Taking transposes: $W^\top A = \Lambda W^\top$ and $V^\top A = \Omega V^\top$. Iterating:
\begin{align*}
W^\top A^k = \Lambda^k W^\top, \qquad V^\top A^k = \Omega^k V^\top.
\end{align*}
[/step]
[step:Express $V^\top X^{(k)}$ and $W^\top X^{(k)}$ using the QR factorisation of $A^k X^{(0)}$]
By the [QR Factor of Iterated Power](/theorems/1409), $A^k X^{(0)} = X^{(k)} R^{(k)}$ for an upper triangular $R^{(k)}$. Left-multiplying by $V^\top$ and $W^\top$:
\begin{align*}
V^\top X^{(k)} R^{(k)} &= V^\top A^k X^{(0)} = \Omega^k (V^\top X^{(0)}), \\
W^\top X^{(k)} R^{(k)} &= W^\top A^k X^{(0)} = \Lambda^k (W^\top X^{(0)}).
\end{align*}
Therefore
\begin{align*}
V^\top X^{(k)} &= \Omega^k (V^\top X^{(0)}) (R^{(k)})^{-1}, \\
W^\top X^{(k)} &= \Lambda^k (W^\top X^{(0)}) (R^{(k)})^{-1}.
\end{align*}
[/step]
[step:Eliminate $(R^{(k)})^{-1}$ using the invertibility of $W^\top X^{(0)}$]

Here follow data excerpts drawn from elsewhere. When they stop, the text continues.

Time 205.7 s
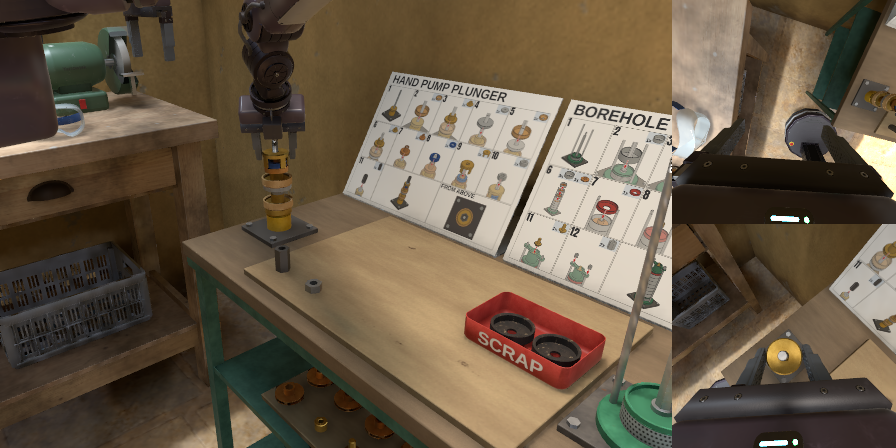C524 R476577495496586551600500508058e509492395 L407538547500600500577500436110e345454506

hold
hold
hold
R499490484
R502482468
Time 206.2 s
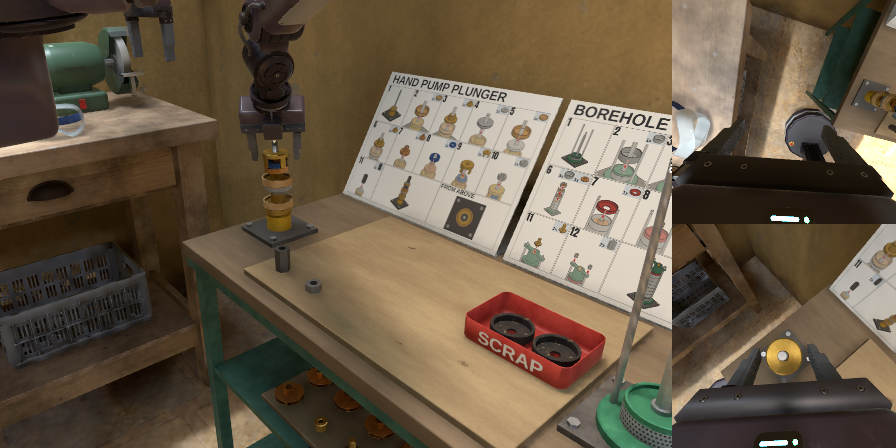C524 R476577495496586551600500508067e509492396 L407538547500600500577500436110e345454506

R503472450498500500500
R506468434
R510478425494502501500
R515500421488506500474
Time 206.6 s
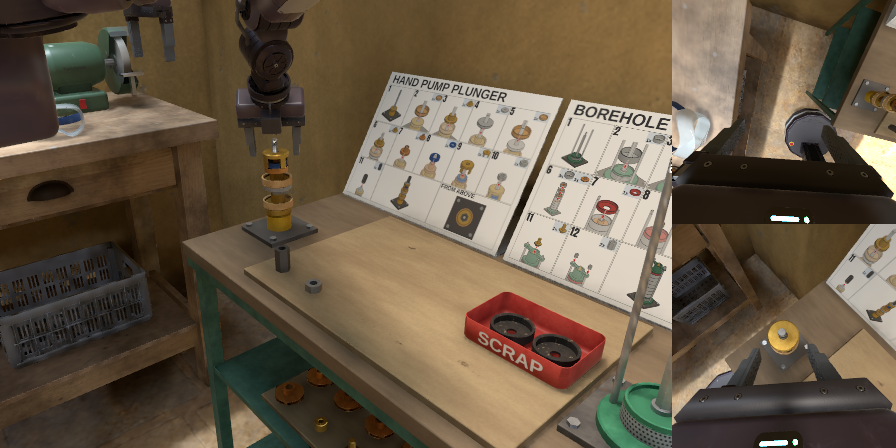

Since $W^\top X^{(0)} \in \mathbb{R}^{p \times p}$ is invertible by hypothesis, and $|\lambda_p| > |\lambda_{p+1}|$ implies $\Lambda$ is invertible, the second equation gives
\begin{align*}
(R^{(k)})^{-1} = (W^\top X^{(0)})^{-1} \Lambda^{-k} (W^\top X^{(k)}).
\end{align*}
Substituting into the expression for $V^\top X^{(k)}$:
\begin{align*}
V^\top X^{(k)} = \Omega^k (V^\top X^{(0)}) (W^\top X^{(0)})^{-1} \Lambda^{-k} (W^\top X^{(k)}).
\end{align*}
[guided]
The key manoeuvre is using the second equation to express the unknown $(R^{(k)})^{-1}$ in terms of known quantities. This is possible because $W^\top X^{(0)}$ is invertible — a condition that geometrically means the initial subspace $\operatorname{Range}(X^{(0)})$ is not orthogonal to any of the first $p$ eigenvectors. Without this condition, the iteration could miss an eigenspace entirely.
[/guided]
[/step]
[step:Bound $\|V^\top X^{(k)}\|_2$ by sub-multiplicativity of the operator norm]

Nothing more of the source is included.